Hari sudah menunjukkan jam 10 malam, saat aku dan
suamiku selesai makan di warung kremesan langganan kami. Sebenarnya masih
pengen jalan-jalan dengan suami, karena seharian dia bekerja dari jam 8 pagi
sampai jam 8 malam, yang berarti waktu ketemunya hanya mau tidur dan bangun
pagi :`(
Kebetulan waktu itu aku sedang kehabisan pulsa, dan
berencana beli pulsa dekat kos. Dan bertemulah aku dengan sebuah konter pulsa
yang kebetulan lagi bersebelahan dengan warung mie bakso milik teman
suamiku. Aku turun dari motor dan beli pulsa, kalau tidak salah lihat tadi
suamiku masih menunggu di atas motor lha
kok sekarang hilang ? pikirku. Eh ternyata, dia masuk ke warung mie bakso
yang sudah ‘kukut’ tapi pintu belum ditutup, karena beberapa karyawan
masih ngobrol di luar.
Aku menyusul saja ke dalam, menyapa temannya lalu
nyemil sisa bakso yang belum habis terjual. Semula kupikir obrolan itu tak akan
berlangsung lama, karena sudah malam dan aku yakin suamiku pasti capek…Lhadalah
kingkong! kok malah jadi lama itu diskusi mereka. “Ayo, pulang…” bujukku, tapi suamiku cuma pringas-pringis dan sialnya lagi malah minta dibikinin es jeruk…Dasar
suami tidak berguna…hahahahaha… Lama-lama aku jadi pasrah, nunggu mereka
ngobrol sambil makan bakso dan nonton TV. Tetapi hatiku yang paling dalam
akhirnya berontak, jika tak segera pulang keadaan akan jadi gawat. Berat
badanku akan nambah beberapa kilo gara-gara bulatan bakso yang aku punguti dari
plastik hitam besar (Maafkan aku, Cak! Aku khilaf…)

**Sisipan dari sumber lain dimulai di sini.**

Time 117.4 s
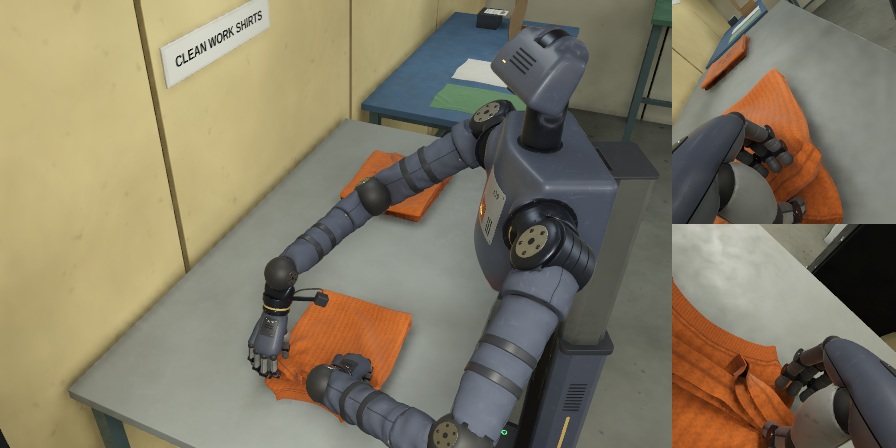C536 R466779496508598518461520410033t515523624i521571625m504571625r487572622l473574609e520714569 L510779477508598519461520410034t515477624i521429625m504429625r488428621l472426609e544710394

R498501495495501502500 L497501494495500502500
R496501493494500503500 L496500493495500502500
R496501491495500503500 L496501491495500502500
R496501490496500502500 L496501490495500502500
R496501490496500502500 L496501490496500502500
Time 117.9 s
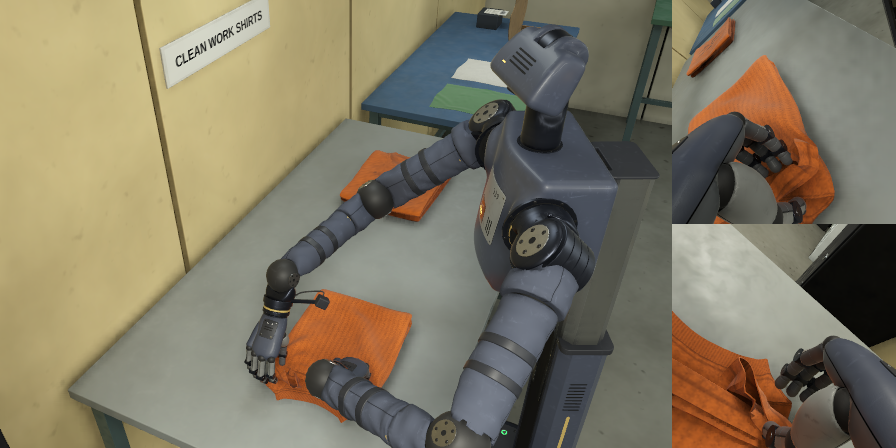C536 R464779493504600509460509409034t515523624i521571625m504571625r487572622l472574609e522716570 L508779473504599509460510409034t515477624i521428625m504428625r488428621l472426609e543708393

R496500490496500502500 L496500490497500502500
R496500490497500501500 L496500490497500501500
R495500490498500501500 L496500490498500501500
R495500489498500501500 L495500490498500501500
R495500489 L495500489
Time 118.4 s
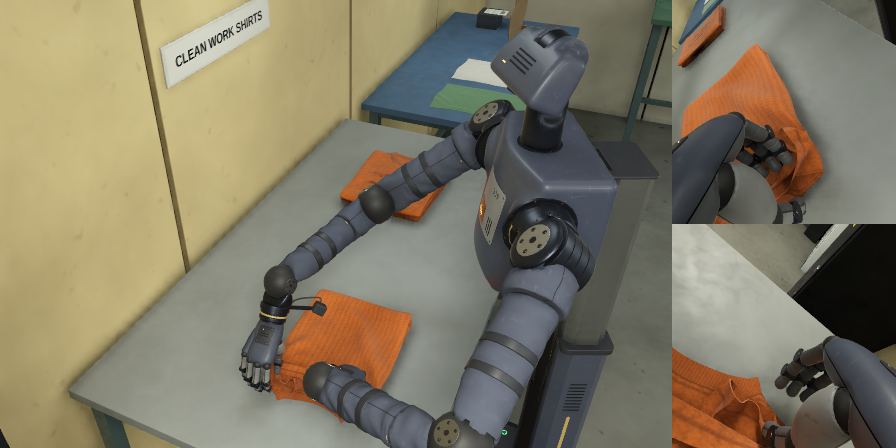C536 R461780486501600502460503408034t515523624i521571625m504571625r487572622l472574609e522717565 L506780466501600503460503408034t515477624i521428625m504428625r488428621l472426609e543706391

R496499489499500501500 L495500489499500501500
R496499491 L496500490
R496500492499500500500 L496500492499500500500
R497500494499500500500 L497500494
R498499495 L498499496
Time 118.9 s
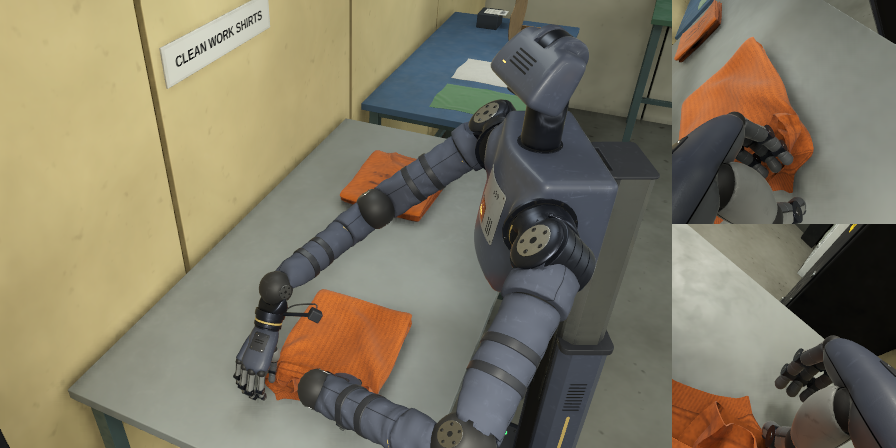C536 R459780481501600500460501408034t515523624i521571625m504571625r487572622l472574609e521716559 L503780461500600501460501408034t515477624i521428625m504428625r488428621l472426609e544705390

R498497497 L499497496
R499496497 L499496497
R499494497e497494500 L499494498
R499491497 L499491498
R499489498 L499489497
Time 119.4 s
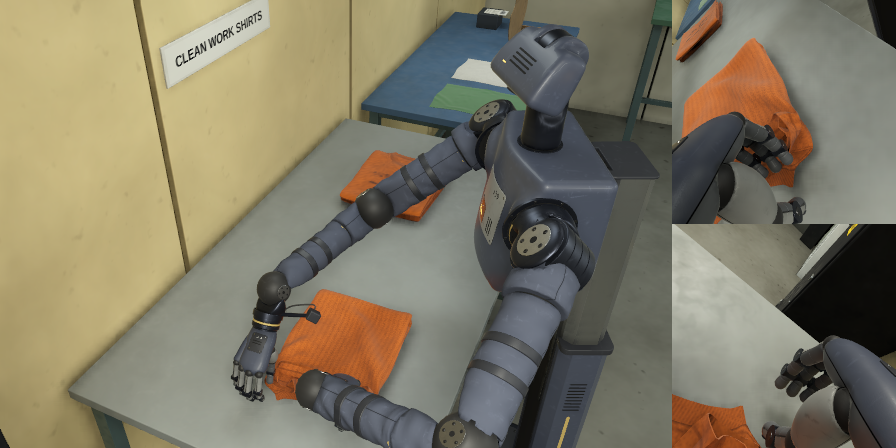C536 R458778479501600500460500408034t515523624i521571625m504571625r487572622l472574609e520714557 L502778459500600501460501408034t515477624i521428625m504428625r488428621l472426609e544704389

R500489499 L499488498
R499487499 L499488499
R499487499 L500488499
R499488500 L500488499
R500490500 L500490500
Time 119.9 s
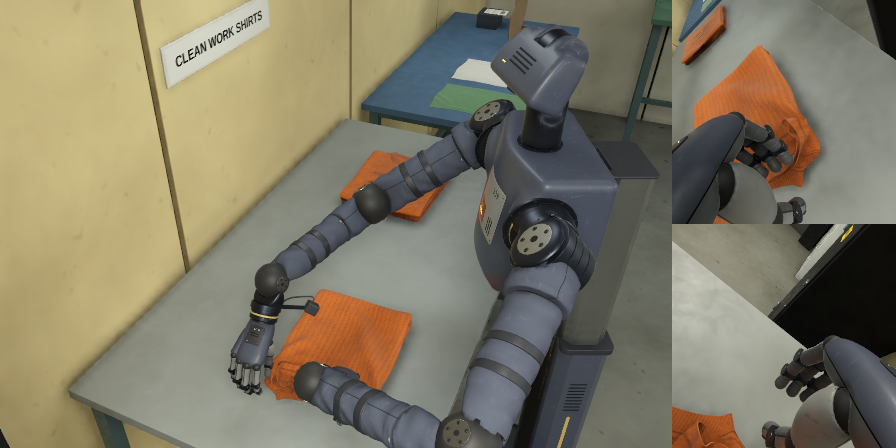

Kubujuk lagi itu dia pria kurus berkulit kuning
berhidung besar yang sangat amat kucintai, “Ayo pulang…” kataku sambil membelai
telinganya. Dia hanya tersenyum, rayuanku tak berhasil. Kuulangi lagi “Ayo
pulang” dengan nada setengah merengek. Lagi-lagi dia cuma senyum… Akhirnya
kudekatkan hidungku ke telinganya dan berbisik “ Ayo pulang…bikin anak!!!”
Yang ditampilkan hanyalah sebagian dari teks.